Growing interest in outside capital among smaller firms but their planning is lacking, survey warns


Planning: firms are ready for fires but not for succession or ill partners

A growing number of small and mid-sized law firms are looking at raising external capital, but many need to address failings in basic business planning first, new research has found.

It also identified £20m as the turnover point when a law firm changes from being groups of individuals who have joined together to practise their chosen profession, to a business providing legal services.

The benchmarking survey of over 75 firms in London, the south-east and south with turnovers of £5m to £35m by accountants HW Fisher & Company found that while last year only 11% of firms were seriously considering external capital, that has grown to 26% this year.

“Our view is very much that investment into law firms could be a very attractive proposition for private equity institutions, but there would be very significant cultural difficulties to overcome for most SME firms. The question of exit – usually a sine qua non for outside investors – is a problem which has not yet been resolved.”

The survey found that while every firm has a business continuity plan in event of fire or flood, “it seems that planning to manage other, equally valid, risks are from ubiquitous”. Over a third (37%) of firms have not carried out an analysis of how much turnover is dependent on individual clients “and thus haven’t developed plans to ensure high-value clients are retained”, while 41% do not have key man insurance cover for partners.

It continued: “Whilst two-thirds of firms surveyed have at least considered succession planning, the remaining 33% have not carried out any succession planning at all. Any firm looking to raise outside capital will have to address this issue.”

The survey also found firms not making the best of tax planning, with few using service companies as a tax-efficient vehicle to fund working capital requirements.

While the 2011 survey found bullish views on mergers and acquisitions – with 36% thinking they were more likely to merge than they had been 12 months previously – this has yet to translate fully into action. Only 11% of firms have carried out a merger or acquisition in the last year, the same number as expect to do so in the next year.

HW Fisher also analysed the 2010/11 LLP returns of SME law firms, finding that it was “an exceptional year” for them. “They grew faster than the average top 50 practice and gained ground at the expense of larger firms.

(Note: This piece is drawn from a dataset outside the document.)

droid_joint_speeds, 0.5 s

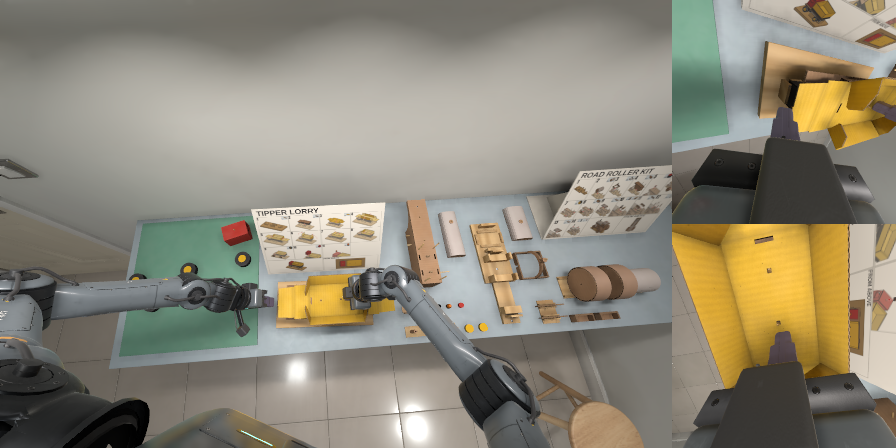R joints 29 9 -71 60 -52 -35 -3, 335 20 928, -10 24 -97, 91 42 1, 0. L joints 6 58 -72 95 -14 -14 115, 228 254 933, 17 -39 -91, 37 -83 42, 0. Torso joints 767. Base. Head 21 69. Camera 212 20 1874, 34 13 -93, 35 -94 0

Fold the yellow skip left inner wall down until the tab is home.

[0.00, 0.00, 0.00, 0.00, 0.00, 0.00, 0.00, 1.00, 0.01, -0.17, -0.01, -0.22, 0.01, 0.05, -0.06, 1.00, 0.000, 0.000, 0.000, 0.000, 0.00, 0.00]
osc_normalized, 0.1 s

This is undoubtedly the result of larger buyers of legal services shopping around and being prepared to instruct smaller firms than they may have chosen historically.”

Across all firms turnover rose 3%, but this hides “truly staggering differences between firms”; in the bottom quartile, turnover fell by 10%, while in the top quartile it grew by 18%. The research found that the largest firms – in the £20m to £35m category – experienced a “real turnover boom” in 2010/11, with the best performing firms now “much better placed” than they were before the recession hit.

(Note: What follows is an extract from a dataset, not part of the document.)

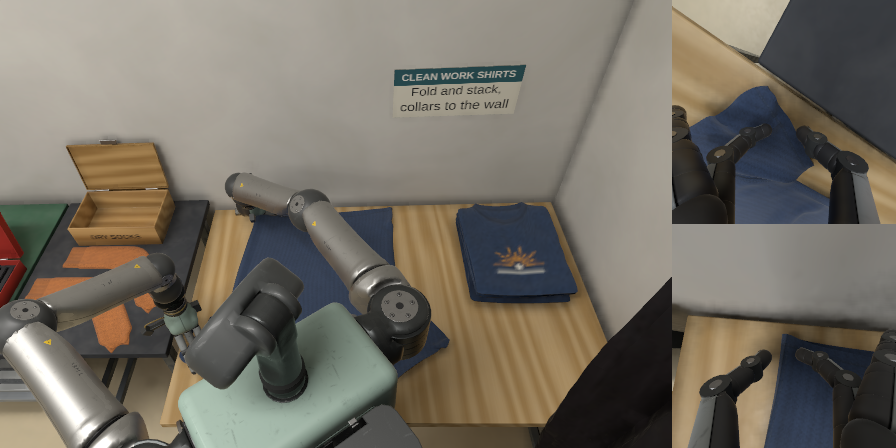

Firms are continuing to recover from the low point of 2008/9, with the turnover/remuneration ratio – described as the critical statistic for assessing profitability – greater than it was in pre-recessionary days across the board. The research put operating margins at 30%. “It is clear that firms’ management are generally winning the battle against rising costs.”

The survey concluded by highlighting the difference between smaller and larger firms, a threshold HW Fisher identified as being around the £20m turnover level. At that point firms “cease practising law [and] instead become providers of legal services”.